Mckmaster uses MasterCard to buy Slave drives
PhoenixDark said:
I applaud the man for having balls, taking unpopular positions, and following through.


Damn man would you applaud Hitler for having balls and taking unpopular positions too? Where do you draw the line?
 
mckmas8808 said:
Damn man would you applaud Hitler for having balls and taking unpopular positions too? Where do you draw the line?

There's a difference between respecting a character trait and respecting the ends to which the trait is put.
 

kaching

"GAF's biggest wanker"
Nice post, The Chosen One. Very similar to my own sentiments on the subject, but much better than I probably would have expressed it.
 

Vanillalite

Ask me about the GAF Notebook
Life expectancy deceptive issue in Medicare debate
By Aaron Carroll, Special to CNN
June 20, 2011 1:18 p.m.
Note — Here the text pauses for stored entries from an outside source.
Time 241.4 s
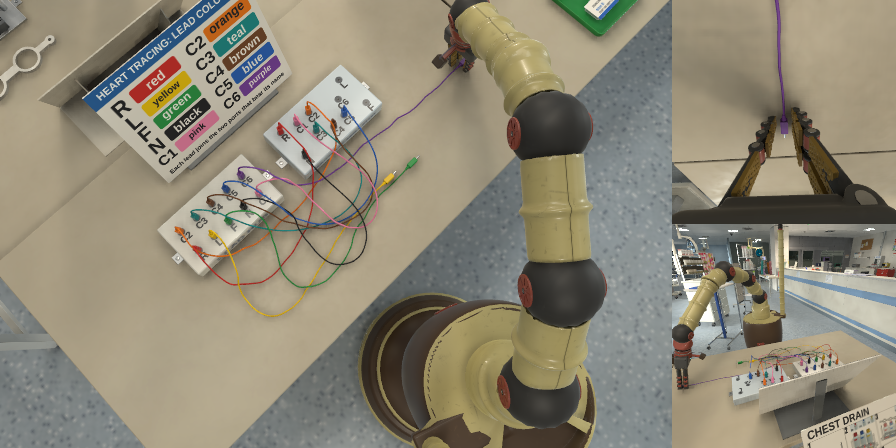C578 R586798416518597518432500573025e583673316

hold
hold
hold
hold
EDT

"...The problem is, life expectancy is complicated. General life expectancy, or life expectancy at birth, is mostly affected by early death. Whenever a child dies, it skews life expectancy from birth way down. Anything that increases infant mortality, or care that ends a potentially devastating childhood illness (think vaccines), will increase general life expectancy a lot. Therefore, many of the gains in overall life expectancy have nothing to do with how long an elderly person lives, but how well we do in treating childhood illnesses.
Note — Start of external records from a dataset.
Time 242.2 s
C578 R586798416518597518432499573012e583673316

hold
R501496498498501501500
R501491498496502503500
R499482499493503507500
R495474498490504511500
What we really should care about in this case is not life expectancy at birth, but life expectancy at age 65. In other words, if you make it to 65, how long will you be on Medicare? That's when things get tricky..."
 

mckmas8808

Mckmaster uses MasterCard to buy Slave drives
Invisible_Insane said:
Laziest Godwin of all time. Get that shit out of here.


My point is why applauded a man that trying to stop a woman's right to have an abortion? As a liberal like PD is it just seems mind boggling that he'd say that no?
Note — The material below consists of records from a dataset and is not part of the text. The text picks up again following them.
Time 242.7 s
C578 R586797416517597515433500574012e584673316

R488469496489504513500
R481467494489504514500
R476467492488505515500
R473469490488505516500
But it's obvious that he's saying that as a dig at someone or some other people. His agenda was clear when he made the statement. I'd just see to see him explain in his own words why he applauded a guy that did something that he completely disagrees with.

Especially considering it will get overturned in the Supreme Court.


kaching said:
Nice post, The Chosen One. Very similar to my own sentiments on the subject, but much better than I probably would have expressed it.

Yeah I feel the same way you and The Chosen One does. I was trying to explain it yesterday, but he did it way better than I ever could.
 

Kosmo

Banned
The Chosen One said:
And those of you who actually think Mittens would be a viable alternative to Obama....smfh. His policies are EXACTLY the same as the Republican policies of the last decade. There are ZERO new ideas from the new crop of Republican presidential candidates. Tax cutes, deep spending cuts, de-regulation, and HCR repeal. Yes, that sounds like the perfect prescription for new jobs. At least Republicans seem to have lost their appetite for useless wars (for now), but their domestic policy is basically "let it burn!" and "survival of the richest". I can't see how any progressive or left of center person could vote for the current crop of Republicans.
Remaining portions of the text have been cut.